9. Op basis van het voorgaande concludeert de kantonrechter dat tussen [gedaagde] en Nuon en aldus – ingevolge het systeem van de E-wet – tussen [gedaagde] en Liander geen overeenkomst heeft bestaan, zodat van een toerekenbare tekortkoming in de nakoming geen sprake kan zijn.
10. Van een schending van de zorgplicht door [gedaagde] is in het licht van het voorgaande naar het oordeel van de kantonrechter evenmin sprake.

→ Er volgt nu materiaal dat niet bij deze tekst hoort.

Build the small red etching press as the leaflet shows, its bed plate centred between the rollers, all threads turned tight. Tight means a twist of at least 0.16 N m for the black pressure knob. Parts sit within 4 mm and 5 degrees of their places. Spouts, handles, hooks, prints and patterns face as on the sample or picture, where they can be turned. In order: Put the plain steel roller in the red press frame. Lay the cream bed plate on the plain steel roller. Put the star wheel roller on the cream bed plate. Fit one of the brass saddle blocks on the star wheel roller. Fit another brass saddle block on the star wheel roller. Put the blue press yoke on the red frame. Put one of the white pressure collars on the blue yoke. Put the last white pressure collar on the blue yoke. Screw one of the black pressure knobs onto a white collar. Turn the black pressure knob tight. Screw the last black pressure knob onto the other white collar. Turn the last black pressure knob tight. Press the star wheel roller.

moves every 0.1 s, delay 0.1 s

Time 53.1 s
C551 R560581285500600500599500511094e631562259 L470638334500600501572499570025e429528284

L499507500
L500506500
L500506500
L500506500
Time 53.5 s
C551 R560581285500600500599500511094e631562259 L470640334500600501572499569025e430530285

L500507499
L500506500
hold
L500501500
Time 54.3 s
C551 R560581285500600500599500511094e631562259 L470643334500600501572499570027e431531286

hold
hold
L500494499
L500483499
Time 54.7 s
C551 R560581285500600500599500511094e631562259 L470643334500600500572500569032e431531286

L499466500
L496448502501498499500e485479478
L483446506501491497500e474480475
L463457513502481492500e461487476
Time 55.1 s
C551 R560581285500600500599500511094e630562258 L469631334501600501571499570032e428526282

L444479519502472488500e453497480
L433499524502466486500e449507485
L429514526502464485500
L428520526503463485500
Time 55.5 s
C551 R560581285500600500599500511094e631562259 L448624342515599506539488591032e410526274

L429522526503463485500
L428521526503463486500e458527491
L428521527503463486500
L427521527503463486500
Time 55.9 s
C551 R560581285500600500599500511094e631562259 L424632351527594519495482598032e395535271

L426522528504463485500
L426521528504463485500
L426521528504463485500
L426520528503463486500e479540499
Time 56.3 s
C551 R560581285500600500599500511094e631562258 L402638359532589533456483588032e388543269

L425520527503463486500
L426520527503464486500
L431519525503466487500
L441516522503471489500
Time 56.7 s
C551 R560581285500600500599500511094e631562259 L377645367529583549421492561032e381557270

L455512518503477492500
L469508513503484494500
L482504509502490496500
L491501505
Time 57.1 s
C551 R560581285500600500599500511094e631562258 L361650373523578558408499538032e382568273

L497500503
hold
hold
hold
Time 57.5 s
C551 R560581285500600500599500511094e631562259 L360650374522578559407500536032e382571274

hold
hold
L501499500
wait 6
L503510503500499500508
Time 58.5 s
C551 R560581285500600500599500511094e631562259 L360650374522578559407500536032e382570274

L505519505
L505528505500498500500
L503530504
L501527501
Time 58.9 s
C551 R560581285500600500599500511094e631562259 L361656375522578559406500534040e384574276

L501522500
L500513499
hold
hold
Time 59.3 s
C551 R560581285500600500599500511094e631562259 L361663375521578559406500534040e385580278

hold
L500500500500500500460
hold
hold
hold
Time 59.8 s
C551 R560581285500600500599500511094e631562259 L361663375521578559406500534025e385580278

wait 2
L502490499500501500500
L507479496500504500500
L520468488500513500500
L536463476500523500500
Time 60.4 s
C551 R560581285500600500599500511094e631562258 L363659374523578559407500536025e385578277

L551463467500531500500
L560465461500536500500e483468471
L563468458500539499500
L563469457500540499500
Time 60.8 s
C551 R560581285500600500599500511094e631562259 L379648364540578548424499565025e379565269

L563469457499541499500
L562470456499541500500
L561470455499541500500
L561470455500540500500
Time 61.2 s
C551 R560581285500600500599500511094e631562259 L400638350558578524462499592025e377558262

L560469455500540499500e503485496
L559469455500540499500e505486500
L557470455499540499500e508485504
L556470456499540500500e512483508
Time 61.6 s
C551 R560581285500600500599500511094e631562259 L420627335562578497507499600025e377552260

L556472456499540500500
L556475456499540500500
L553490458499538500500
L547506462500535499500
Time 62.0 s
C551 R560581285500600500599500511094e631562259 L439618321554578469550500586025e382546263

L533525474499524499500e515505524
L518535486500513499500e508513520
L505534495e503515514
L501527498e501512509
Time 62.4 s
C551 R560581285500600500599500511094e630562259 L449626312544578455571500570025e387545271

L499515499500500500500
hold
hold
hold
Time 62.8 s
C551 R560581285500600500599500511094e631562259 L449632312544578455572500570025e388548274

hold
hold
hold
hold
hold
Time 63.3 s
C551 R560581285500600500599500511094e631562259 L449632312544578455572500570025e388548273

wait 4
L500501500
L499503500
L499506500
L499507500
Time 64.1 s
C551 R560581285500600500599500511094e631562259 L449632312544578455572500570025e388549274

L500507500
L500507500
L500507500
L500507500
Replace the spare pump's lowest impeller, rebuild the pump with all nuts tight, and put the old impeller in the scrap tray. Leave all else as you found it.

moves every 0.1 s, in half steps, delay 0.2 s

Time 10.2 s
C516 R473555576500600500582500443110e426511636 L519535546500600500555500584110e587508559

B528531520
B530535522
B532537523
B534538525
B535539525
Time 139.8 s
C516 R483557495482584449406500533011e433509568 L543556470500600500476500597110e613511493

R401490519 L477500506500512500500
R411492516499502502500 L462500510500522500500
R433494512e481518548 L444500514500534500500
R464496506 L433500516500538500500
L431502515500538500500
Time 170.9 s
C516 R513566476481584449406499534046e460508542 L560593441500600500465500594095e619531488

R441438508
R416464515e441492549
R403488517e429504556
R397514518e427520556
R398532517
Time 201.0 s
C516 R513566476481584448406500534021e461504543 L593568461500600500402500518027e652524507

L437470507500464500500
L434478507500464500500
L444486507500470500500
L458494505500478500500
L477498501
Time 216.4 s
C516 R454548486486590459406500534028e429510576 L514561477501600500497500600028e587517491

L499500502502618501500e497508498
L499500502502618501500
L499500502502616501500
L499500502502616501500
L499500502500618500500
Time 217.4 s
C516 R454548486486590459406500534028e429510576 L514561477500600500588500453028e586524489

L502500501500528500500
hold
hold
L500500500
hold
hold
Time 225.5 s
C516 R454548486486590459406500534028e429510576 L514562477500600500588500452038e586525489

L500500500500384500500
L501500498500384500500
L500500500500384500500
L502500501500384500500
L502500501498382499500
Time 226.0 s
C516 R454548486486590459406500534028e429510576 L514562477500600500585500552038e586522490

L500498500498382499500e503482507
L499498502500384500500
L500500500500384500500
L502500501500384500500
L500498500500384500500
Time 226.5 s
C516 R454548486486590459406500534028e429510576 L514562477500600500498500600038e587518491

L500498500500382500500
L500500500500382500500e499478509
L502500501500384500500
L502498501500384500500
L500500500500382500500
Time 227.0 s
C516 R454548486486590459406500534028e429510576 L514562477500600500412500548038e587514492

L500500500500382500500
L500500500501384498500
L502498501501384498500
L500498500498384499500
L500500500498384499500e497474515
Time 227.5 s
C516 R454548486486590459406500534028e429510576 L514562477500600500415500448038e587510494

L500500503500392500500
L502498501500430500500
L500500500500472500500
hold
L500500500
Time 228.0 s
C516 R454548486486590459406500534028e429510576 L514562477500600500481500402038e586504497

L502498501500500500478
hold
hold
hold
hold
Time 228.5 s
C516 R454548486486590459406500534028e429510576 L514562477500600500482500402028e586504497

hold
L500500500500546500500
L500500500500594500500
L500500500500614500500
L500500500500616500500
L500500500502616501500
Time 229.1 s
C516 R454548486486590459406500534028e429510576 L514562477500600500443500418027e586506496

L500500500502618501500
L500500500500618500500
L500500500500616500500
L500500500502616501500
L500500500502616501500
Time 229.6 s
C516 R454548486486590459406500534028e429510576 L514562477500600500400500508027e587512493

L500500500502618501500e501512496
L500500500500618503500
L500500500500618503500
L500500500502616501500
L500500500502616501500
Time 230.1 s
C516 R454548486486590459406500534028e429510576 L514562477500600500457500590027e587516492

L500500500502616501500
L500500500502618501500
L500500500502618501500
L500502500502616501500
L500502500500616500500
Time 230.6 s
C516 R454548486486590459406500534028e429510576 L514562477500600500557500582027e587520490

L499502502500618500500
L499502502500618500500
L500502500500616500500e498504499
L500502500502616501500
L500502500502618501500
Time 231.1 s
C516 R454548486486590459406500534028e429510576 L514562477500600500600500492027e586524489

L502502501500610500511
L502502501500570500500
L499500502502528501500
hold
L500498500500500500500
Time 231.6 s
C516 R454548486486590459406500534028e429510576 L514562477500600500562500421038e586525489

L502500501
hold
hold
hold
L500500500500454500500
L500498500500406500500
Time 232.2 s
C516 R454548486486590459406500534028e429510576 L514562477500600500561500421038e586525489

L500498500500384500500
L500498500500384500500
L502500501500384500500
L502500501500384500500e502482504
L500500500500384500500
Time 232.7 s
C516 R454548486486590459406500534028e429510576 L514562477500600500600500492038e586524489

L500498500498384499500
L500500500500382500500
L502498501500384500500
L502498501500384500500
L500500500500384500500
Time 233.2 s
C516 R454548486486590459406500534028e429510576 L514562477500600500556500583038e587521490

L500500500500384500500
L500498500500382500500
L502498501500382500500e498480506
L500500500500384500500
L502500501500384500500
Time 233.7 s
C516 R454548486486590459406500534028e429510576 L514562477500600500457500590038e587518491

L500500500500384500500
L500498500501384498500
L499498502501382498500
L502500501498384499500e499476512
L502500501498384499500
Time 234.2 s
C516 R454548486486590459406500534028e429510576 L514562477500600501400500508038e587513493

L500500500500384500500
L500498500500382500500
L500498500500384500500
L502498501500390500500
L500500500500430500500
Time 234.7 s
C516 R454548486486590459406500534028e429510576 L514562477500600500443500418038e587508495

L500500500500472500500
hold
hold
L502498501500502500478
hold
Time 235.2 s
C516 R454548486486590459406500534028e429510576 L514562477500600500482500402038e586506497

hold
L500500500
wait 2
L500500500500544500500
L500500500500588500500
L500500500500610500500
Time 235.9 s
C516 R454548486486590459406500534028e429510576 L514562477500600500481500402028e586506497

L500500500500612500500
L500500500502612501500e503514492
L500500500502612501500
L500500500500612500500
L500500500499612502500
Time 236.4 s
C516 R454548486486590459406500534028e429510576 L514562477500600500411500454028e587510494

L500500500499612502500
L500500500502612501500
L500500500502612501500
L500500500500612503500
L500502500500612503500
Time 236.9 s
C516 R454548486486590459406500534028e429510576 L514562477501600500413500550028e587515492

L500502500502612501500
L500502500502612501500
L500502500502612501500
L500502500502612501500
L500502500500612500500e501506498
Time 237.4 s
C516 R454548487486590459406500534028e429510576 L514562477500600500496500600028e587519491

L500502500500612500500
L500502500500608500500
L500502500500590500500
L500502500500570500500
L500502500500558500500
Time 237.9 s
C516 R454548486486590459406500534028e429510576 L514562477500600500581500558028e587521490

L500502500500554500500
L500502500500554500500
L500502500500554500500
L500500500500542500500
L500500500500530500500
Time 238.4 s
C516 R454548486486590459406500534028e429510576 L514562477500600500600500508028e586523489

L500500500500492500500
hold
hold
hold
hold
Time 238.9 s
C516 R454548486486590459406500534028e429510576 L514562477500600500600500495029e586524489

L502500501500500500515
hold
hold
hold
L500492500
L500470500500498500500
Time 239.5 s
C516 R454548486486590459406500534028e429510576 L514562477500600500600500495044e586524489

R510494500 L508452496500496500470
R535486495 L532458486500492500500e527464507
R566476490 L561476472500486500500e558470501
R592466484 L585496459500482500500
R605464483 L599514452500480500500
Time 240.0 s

Anders dan Liander kennelijk meent, maakt de enkele omstandigheid dat [gedaagde] een huurovereenkomst heeft getekend met betrekking tot het pand aan [adres 2] niet zonder meer dat hij verantwoordelijk is voor alle contracten die op dat betreffende adres worden afgesloten.
11. De kantonrechter concludeert op grond van het voorgaande dat [gedaagde] niet aansprakelijk is voor de door Liander geleden schade en zal alle vorderingen van Liander dan ook afwijzen.
12. Bij deze uitkomst van de procedure wordt Liander als de in het ongelijk gestelde partij veroordeeld in de proceskosten aan de zijde van [gedaagde].

BESLISSING

De kantonrechter:
wijst het gevorderde af,
veroordeelt Liander in de proceskosten, aan de zijde van [gedaagde] tot op heden begroot op € 150,00 (0,5 punt x tarief € 300,00) aan salaris gemachtigde,
inclusief eventueel verschuldigde btw.
Aldus gewezen door mr. A.E. de Vos, kantonrechter, bijgestaan door mr. C.F.E.M. Mes, griffier, en uitgesproken ter openbare terechtzitting van 31 oktober 2014.